T-Cell Depleted Allogeneic Hematopoietic Stem Cell Transplantation with Busulfan, Melphalan, and Fludarabine Conditioning Followed by Post Transplantation Donor Lymphocyte Infusions for Patients with Relapsed Multiple Myeloma and High-Risk Cytogenetics

Abstract 1992

Allogeneic hematopoietic stem cell transplantation (allo HSCT) is a curative therapy for patients (pts) with multiple myeloma, but conventional allo HSCT has been associated with unacceptably high rates of mortality. Non-myeloablative allo HSCT has resulted in high rates of acute and chronic graft-versus-host disease (GvHD) and progression. We report results of a pilot study of 13 pts, using T-cell depleted allo HSCT (allo TCD HSCT) from HLA compatible (matched related = 8, matched unrelated = 3, and mismatched unrelated = 2) donors. All 13 pts had relapsed myeloma within 12 mos following auto HSCT, and 12/13 pts also had high-risk cytogenetics at diagnosis [t(4;14), t(14;16), del17p by FISH and/or del13q by karyotyping]. All pts achieved at least a partial response from preceding chemotherapy or second auto HSCT. Pts underwent allo TCD HSCT with busulfan (0.8mg/kg × 10 doses), melphalan (70mg/m² × 2 days), fludarabine (25mg/m² × 5 days) and rabbit ATG (2.5mg/kg × 2 days). T-cell depletion was performed by positive CD34 selection (Isolex) followed by rosetting with sheep erythrocytes, achieving < 10³CD3+/kg for all grafts. All pts engrafted promptly (median d+11, range d+10 to +12). Pts were eligible to receive low doses of donor lymphocyte infusions (DLI) (5×10e⁵ – 1×10e⁶ CD3+/kg) no earlier than 5mos post allo HSCT.

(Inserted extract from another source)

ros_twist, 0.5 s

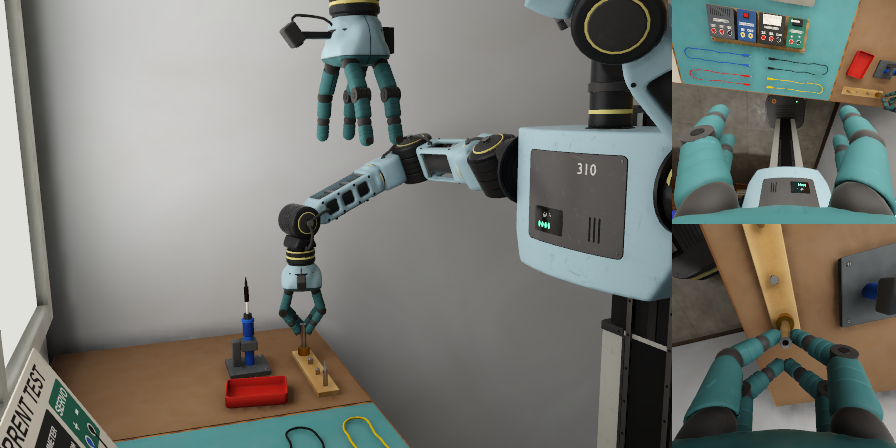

9/13 pts are alive and now 19–45months (mos) post TCD HSCT. Four pts are in complete remission (CR) at 19, 22, 33 and 39mos following allo TCD HSCT. Two of these pts reentered CR following DLI. Two pts had stable VGPR for 24 and 26mos before progression and reentered VGPR following treatment with Rev/Vel/Dex (RVD) + DLI; they are now 36 and 45mos post TCD HSCT. Two pts with refractory myeloma, who were transplanted with residual 16% and 10% plasma cells in marrow, achieved CR for 8 and 12mos post allo TCD HSCT before they developed progression. Following salvage chemotherapy + DLI, these pts are 20 and 21mos post transplant, respectively. One pt remained in CR for 9mos post TCD HSCT before progression with soft tissues plasmacytomas. With salvage radiation + chemotherapy, the pt is now 20mos post TCD HSCT. The 1 and 2 year probability estimates for overall survival and progression free survival with their 95% confidence intervals are: 1-yr OS 0.69 (95% CI: 0.48, 1.0); 2-yr OS 0.69 (95% CI: 0.48, 1.0); 1-yr PFS 0.46 (95% CI: 0.26, 0.83), 2-yr PFS 0.35 (95% CI: 0.15, 0.78).

12/13 pts were without signs of GvHD, but one pt had possible superimposed gut GvHD following fulminant C diff colitis. Four pts died early post TCD HSCT (between 2–6 mos), due to oseltamivir-resistant H1N1 infection (N=1); respiratory failure secondary to infection of unknown etiology (N=1), status epilepticus (N=1), and acute cerebral hemorrhage (N=1).

In summary, these results demonstrate that long-lasting disease control can be achieved with TCD HSCT in pts with multiply relapsed and refractory myeloma including those with high-risk cytogenetics. Administration of calculated, low dose donor lymphocyte infusions can induce complete remission without inducing GvHD. Pts who failed to respond to standard chemotherapy pretransplant responded to reuse of this therapy post TCD HSCT. Based on these results, we are performing a phase II clinical trial at Memorial Sloan-Kettering Cancer Center for pts with relapsed multiple myeloma following auto SCT who had high-risk cytogenetics at diagnosis or at relapse as well as for patients with high-risk cytogenetics in the upfront setting following preceding auto SCT.